Safi soars.

Love of the Prophet runs like blood in the veins of his community– Muhammad Iqbal

Not only am I thankful that my local public library does a superb job acquiring fantastic books , I’m also thankful that I have a quirky little habit of grabbing those books whenever I do visit the library. When I saw Omid Safi’s 2009 book Memories of Muhammad: Why the Prophet Matters I almost didn’t grab it. I had too many books in “to read” pile, I’d never heard of the author and frankly, I just wasn’t in the mood for another book on Islam and/or the Middle East. But I grabbed it anyway. Oh man, after finishing it early yesterday morning, I’m really glad I did. It is superb.

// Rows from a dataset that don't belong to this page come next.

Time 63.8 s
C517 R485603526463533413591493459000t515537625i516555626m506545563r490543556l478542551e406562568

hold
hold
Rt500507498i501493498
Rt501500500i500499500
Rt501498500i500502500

Safi, a Shia Muslim and professor of Islamic studies at the University of North Carolina at Chapel Hill, has written an incredibly readable and fascinating portrait of the years leading up to and following the birth of the Islamic faith. Using superb exegesis of both Quranic and classical Islamic source material, coupled with a mastery of classical Arabic, Safi paints a sympathetic yet complex picture of the Prophet Muhammad and the religion he founded.

Despite being just 10 percent of the world’s Muslim population, the Shia community has produced a number of insightful and intelligent writers such as Reza Aslan, Vali Nasr, Fouad Ajami and even the combative Amir Taheri. Based on his recent book, Safi should be considered among the ranks of those and other elite Muslim writers.

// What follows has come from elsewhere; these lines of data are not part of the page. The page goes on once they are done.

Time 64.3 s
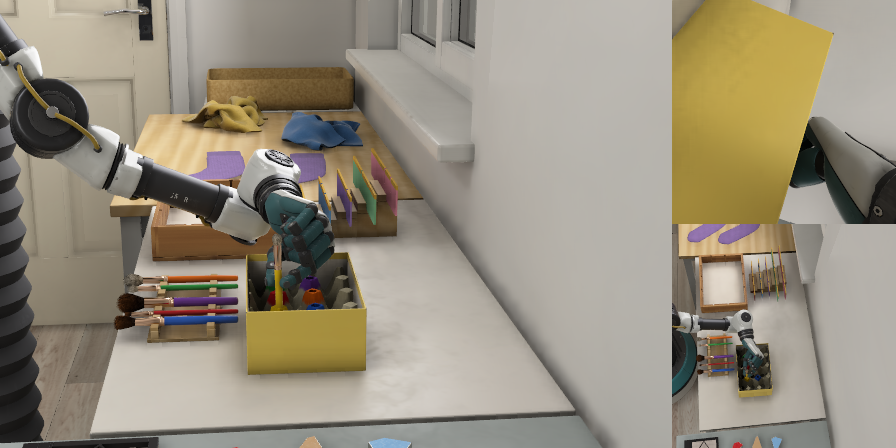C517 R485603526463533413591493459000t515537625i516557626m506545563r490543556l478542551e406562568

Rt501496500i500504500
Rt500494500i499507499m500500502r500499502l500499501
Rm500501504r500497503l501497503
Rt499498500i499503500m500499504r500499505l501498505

Filed under History, Islam

5 responses to “Safi soars.

  1. I’m glad to hear this book was so good. It sounds very interesting. (And kind of in line with some of my recent reading!)

  2. I love it when I stumble upon something and it turns out to be that fabulous!

  3. This books sounds really good. I think I don’t know enough about Mohammed’s life and this book sounds like a good place to start.